WHEREAS, proceeds of the Notes, except for amounts not to exceed Two
Hundred Fifty Thousand Dollars ($250,000.00) in proceeds under the Draw Loan,
will be received by Guarantor to be used by Guarantor in connection with its
business operations, and Guarantor therefore has a direct interest in the Loans
and in the success of Borrower.

NOW, THEREFORE, for good and valuable consideration received by the
Guarantor, the receipt and sufficiency of which are hereby acknowledged, and in
order to induce any person or persons who may be and become the holder of the
Notes to accept the same, the Guarantor hereby agrees as follows:

1. The Guarantor hereby unconditionally, absolutely and irrevocably
guarantees, for the benefit of each and every present and future holder or
holders, from time to time, of the Notes (all herein called the "Obligees"), the
full and prompt payment to the Obligees at maturity (whether at the stated
maturities thereof, or by acceleration or otherwise) of any and all of the
indebtedness of the Borrower evidenced by the Notes, together with all other
obligations and liabilities of the Borrower to Fifth Third and/or any affiliate
of Fifth Third Bancorp, whether now existing or hereafter incurred, as the same
or any part thereof may from time to time be amended, extended, restated,
replaced, and/or modified (all of which indebtedness, obligations and
liabilities being herein called the "Indebtedness"), and the full and prompt
performance and observance by the Borrower of all of the warranties, covenants
and agreements provided by the Notes and any other instruments made and
delivered, now or hereafter, in connection with the Notes or the Indebtedness
(all herein called the "Loan Documents"), to be performed and observed by the
Borrower (herein called the "Obligations"); and to this end the Guarantor
covenants and agrees to take all such actions necessary to enable the Borrower
to pay the Indebtedness and to observe and perform each and every Obligation,
and to refrain from taking any action which would prevent the Borrower from
paying the Indebtedness or observing and performing each and every Obligation.
NOTWITHSTANDING THE FOREGOING, GUARANTOR SHALL NOT BE LIABLE FOR PAYMENT OF THAT
PORTION OF THE PROCEEDS OF THE DRAW NOTE NOT TO EXCEED TWO HUNDRED FIFTY
THOUSAND DOLLARS ($250,000.00) WHICH ARE DELIVERED SOLELY TO BORROWER FOR ITS
USE AS WORKING CAPITAL AND NOT IN TURN LOANED TO GUARANTOR. GUARANTOR
ACKNOWLEDGES THAT ANY PAYMENTS MADE BY OR RECEIVED BY OBLIGEES FROM BORROWER ON
THE DRAW NOTE SHALL FIRST BE APPLIED TO REPAY SUCH WORKING CAPITAL FUNDS WHICH
ARE NOT LOANED TO GUARANTOR AND SHALL NOT REDUCE THE AMOUNT GUARANTEED BY
GUARANTOR HEREUNDER UNTIL ALL SUCH WORKING CAPITAL FUNDS ARE PAID IN FULL.

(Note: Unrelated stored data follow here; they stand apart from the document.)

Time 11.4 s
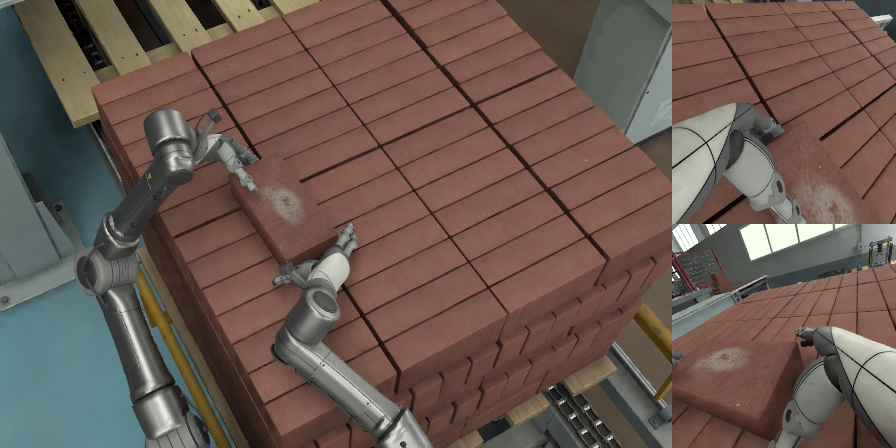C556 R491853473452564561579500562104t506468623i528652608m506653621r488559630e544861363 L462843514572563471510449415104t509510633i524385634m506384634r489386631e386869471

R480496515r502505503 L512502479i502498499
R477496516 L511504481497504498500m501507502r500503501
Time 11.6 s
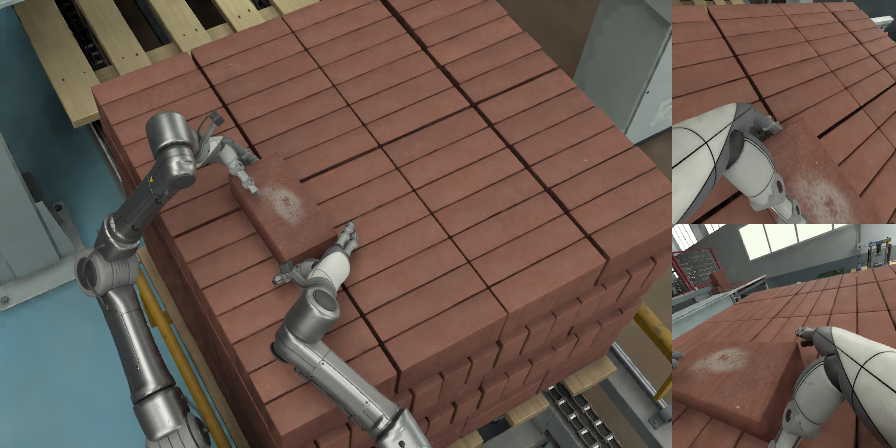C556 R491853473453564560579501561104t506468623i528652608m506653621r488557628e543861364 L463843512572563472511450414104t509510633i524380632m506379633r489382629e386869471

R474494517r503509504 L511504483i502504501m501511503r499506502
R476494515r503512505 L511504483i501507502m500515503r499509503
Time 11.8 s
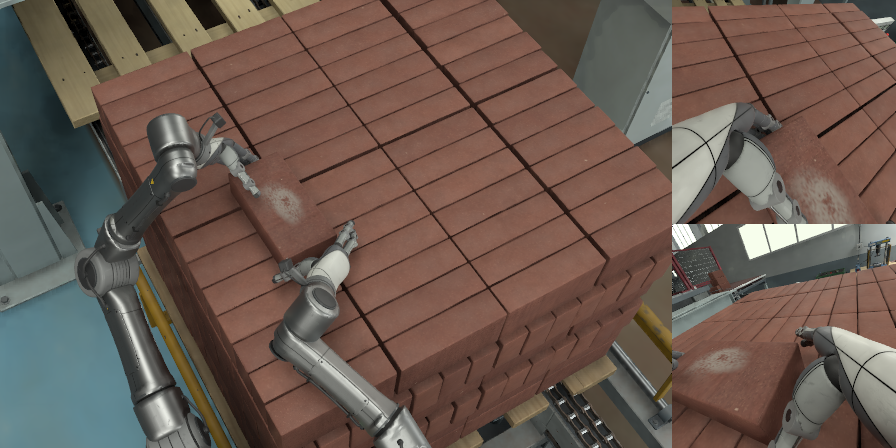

The Guarantor acknowledges and confesses that it will be of substantial
economic benefit to the Guarantor for the Borrower to issue the Notes and incur
the Indebtedness. Guarantor represents and warrants to Fifth Third that it has
received value which is reasonably equivalent to its Guaranty hereunder, and
that it is not rendered insolvent by delivery of this Guaranty.

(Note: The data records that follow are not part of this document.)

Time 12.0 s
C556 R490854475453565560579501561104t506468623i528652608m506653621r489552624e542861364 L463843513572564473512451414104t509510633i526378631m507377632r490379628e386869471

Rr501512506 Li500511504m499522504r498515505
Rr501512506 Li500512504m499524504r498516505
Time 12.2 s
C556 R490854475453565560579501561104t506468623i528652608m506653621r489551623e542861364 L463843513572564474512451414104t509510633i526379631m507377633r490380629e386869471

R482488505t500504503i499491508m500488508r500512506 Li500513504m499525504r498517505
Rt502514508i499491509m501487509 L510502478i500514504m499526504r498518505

2. This Guaranty shall be a continuing guaranty, shall be binding upon
the Guarantor and upon its respective heirs, administrators, successors, legal
representatives and assigns, and shall remain in full force and effect, and
shall not be discharged, impaired or affected by (a) the existence or
continuance of any obligation on the part of the Borrower or any other guarantor
on or with respect to the Indebtedness or any Obligation under the Notes, or any
other Loan Document; (b) the power or authority (or any lack thereof) of the
Borrower to issue the Notes or to execute, acknowledge or deliver the Notes or
any other Loan Document; (c) the validity or invalidity of the Notes or any
other Loan Document; (d) any defense whatsoever that the Borrower or any other
guarantor may or might have to the payment of the Indebtedness or to the
performance or observance of any of the Obligations; (e) any limitation or
exculpation of liability on the part of the Borrower; (f) the existence or
continuance of the Borrower as a legal entity; (g) the transfer of all or any
part of Borrower's assets to any other corporation, person or entity; (h) any
sale, pledge, surrender, indulgence, alteration, substitution, exchange, change
in, increase in, extension, modification or other disposition of any of the
Indebtedness, or any of the Obligations, all of which the Obligees are hereby
expressly authorized to make from time to time without notice to the Guarantor
or to anyone; (i) the acceptance by the Obligees, or any of them, of any
security for, or other guarantors upon, all or any part of the Indebtedness or
the Obligations; (j) any failure, neglect or omission on the part of the
Obligees, or any of them, to realize or protect any of the Indebtedness or any
collateral or security therefor, or to exercise any lien upon or right or
appropriation of any moneys, credits or property of the Borrower toward the
liquidation of the Indebtedness or any application of payments or credits
thereon; (k) any right, claim or offset which Guarantor may have against
Borrower, or (l) any defense (other than the payment of the Indebtedness and
performance of the Obligations, in accordance with their terms) that the
Guarantor may or might have to its undertakings, liabilities and obligations
hereunder, each and every such defense being hereby waived by the Guarantor; it
being understood and agreed that this Guaranty, and the undertakings,
liabilities and obligations of the Guarantor hereunder, are absolute and
unconditional and shall not be affected, discharged, impaired or varied by any
act, omission or circumstance whatsoever (whether or not specifically enumerated
above) except the due and punctual payment of the Indebtedness and performance
of the Obligations, and then only to the extent thereof.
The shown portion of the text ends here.